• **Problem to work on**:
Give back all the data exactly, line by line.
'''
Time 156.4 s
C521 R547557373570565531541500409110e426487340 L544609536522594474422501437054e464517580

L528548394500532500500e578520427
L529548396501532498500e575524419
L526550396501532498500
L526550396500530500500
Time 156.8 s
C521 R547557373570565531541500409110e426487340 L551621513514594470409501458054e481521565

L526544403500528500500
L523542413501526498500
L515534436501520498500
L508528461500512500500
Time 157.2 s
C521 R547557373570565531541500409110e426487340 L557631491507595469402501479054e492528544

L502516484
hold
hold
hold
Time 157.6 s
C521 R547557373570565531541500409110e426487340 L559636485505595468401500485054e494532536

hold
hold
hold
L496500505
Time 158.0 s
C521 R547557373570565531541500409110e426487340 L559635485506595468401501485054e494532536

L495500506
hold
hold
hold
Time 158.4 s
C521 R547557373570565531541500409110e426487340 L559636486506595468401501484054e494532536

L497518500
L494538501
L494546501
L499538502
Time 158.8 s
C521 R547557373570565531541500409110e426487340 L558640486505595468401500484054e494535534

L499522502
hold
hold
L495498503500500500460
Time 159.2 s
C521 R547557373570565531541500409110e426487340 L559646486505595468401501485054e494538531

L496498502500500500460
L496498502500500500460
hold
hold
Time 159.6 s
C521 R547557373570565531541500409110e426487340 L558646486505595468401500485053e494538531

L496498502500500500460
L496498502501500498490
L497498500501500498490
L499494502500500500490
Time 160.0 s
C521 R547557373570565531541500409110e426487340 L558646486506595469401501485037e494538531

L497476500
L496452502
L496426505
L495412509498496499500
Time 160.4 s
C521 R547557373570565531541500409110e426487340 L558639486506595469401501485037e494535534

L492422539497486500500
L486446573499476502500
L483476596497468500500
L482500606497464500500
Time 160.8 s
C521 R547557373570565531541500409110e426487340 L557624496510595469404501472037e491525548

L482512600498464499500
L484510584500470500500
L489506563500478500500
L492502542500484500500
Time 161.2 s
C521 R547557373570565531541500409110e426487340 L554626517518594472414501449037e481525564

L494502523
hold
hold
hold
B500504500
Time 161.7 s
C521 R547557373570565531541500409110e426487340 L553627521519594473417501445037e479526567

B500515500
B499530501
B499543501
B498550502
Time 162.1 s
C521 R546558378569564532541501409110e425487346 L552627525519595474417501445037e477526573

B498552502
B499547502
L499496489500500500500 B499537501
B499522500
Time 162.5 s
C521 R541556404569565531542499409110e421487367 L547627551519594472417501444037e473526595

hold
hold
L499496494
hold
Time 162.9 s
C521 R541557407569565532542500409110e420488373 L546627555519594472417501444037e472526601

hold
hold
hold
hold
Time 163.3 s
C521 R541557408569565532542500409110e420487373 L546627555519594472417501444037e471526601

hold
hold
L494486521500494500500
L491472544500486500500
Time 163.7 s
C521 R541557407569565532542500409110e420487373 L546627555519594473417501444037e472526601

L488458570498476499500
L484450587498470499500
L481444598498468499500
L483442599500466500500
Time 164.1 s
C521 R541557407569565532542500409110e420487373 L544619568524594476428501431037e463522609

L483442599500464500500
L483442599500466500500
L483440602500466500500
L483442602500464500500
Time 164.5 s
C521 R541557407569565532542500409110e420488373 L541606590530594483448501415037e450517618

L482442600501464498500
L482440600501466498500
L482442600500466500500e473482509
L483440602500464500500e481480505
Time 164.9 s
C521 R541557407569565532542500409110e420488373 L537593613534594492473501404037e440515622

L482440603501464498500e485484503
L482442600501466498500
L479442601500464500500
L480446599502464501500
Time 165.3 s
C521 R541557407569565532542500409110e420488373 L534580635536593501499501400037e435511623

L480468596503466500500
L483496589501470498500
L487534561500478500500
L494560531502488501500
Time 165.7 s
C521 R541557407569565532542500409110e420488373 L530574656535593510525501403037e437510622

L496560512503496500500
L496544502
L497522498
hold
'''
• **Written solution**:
Time 156.4 s
C521 R547557373570565531541500409110e426487340 L544609536522594474422501437054e464517580

L528548394500532500500e578520427
L529548396501532498500e575524419
L526550396501532498500
L526550396500530500500
Time 156.8 s
C521 R547557373570565531541500409110e426487340 L551621513514594470409501458054e481521565

L526544403500528500500
L523542413501526498500
L515534436501520498500
L508528461500512500500
Time 157.2 s
C521 R547557373570565531541500409110e426487340 L557631491507595469402501479054e492528544

L502516484
hold
hold
hold
Time 157.6 s
C521 R547557373570565531541500409110e426487340 L559636485505595468401500485054e494532536

hold
hold
hold
L496500505
Time 158.0 s
C521 R547557373570565531541500409110e426487340 L559635485506595468401501485054e494532536

L495500506
hold
hold
hold
Time 158.4 s
C521 R547557373570565531541500409110e426487340 L559636486506595468401501484054e494532536

L497518500
L494538501
L494546501
L499538502
Time 158.8 s
C521 R547557373570565531541500409110e426487340 L558640486505595468401500484054e494535534

L499522502
hold
hold
L495498503500500500460
Time 159.2 s
C521 R547557373570565531541500409110e426487340 L559646486505595468401501485054e494538531

L496498502500500500460
L496498502500500500460
hold
hold
Time 159.6 s
C521 R547557373570565531541500409110e426487340 L558646486505595468401500485053e494538531

L496498502500500500460
L496498502501500498490
L497498500501500498490
L499494502500500500490
Time 160.0 s
C521 R547557373570565531541500409110e426487340 L558646486506595469401501485037e494538531

L497476500
L496452502
L496426505
L495412509498496499500
Time 160.4 s
C521 R547557373570565531541500409110e426487340 L558639486506595469401501485037e494535534

L492422539497486500500
L486446573499476502500
L483476596497468500500
L482500606497464500500
Time 160.8 s
C521 R547557373570565531541500409110e426487340 L557624496510595469404501472037e491525548

L482512600498464499500
L484510584500470500500
L489506563500478500500
L492502542500484500500
Time 161.2 s
C521 R547557373570565531541500409110e426487340 L554626517518594472414501449037e481525564

L494502523
hold
hold
hold
B500504500
Time 161.7 s
C521 R547557373570565531541500409110e426487340 L553627521519594473417501445037e479526567

B500515500
B499530501
B499543501
B498550502
Time 162.1 s
C521 R546558378569564532541501409110e425487346 L552627525519595474417501445037e477526573

B498552502
B499547502
L499496489500500500500 B499537501
B499522500
Time 162.5 s
C521 R541556404569565531542499409110e421487367 L547627551519594472417501444037e473526595

hold
hold
L499496494
hold
Time 162.9 s
C521 R541557407569565532542500409110e420488373 L546627555519594472417501444037e472526601

hold
hold
hold
hold
Time 163.3 s
C521 R541557408569565532542500409110e420487373 L546627555519594472417501444037e471526601

hold
hold
L494486521500494500500
L491472544500486500500
Time 163.7 s
C521 R541557407569565532542500409110e420487373 L546627555519594473417501444037e472526601

L488458570498476499500
L484450587498470499500
L481444598498468499500
L483442599500466500500
Time 164.1 s
C521 R541557407569565532542500409110e420487373 L544619568524594476428501431037e463522609

L483442599500464500500
L483442599500466500500
L483440602500466500500
L483442602500464500500
Time 164.5 s
C521 R541557407569565532542500409110e420488373 L541606590530594483448501415037e450517618

L482442600501464498500
L482440600501466498500
L482442600500466500500e473482509
L483440602500464500500e481480505
Time 164.9 s
C521 R541557407569565532542500409110e420488373 L537593613534594492473501404037e440515622

L482440603501464498500e485484503
L482442600501466498500
L479442601500464500500
L480446599502464501500
Time 165.3 s
C521 R541557407569565532542500409110e420488373 L534580635536593501499501400037e435511623

L480468596503466500500
L483496589501470498500
L487534561500478500500
L494560531502488501500
Time 165.7 s
C521 R541557407569565532542500409110e420488373 L530574656535593510525501403037e437510622

L496560512503496500500
L496544502
L497522498
hold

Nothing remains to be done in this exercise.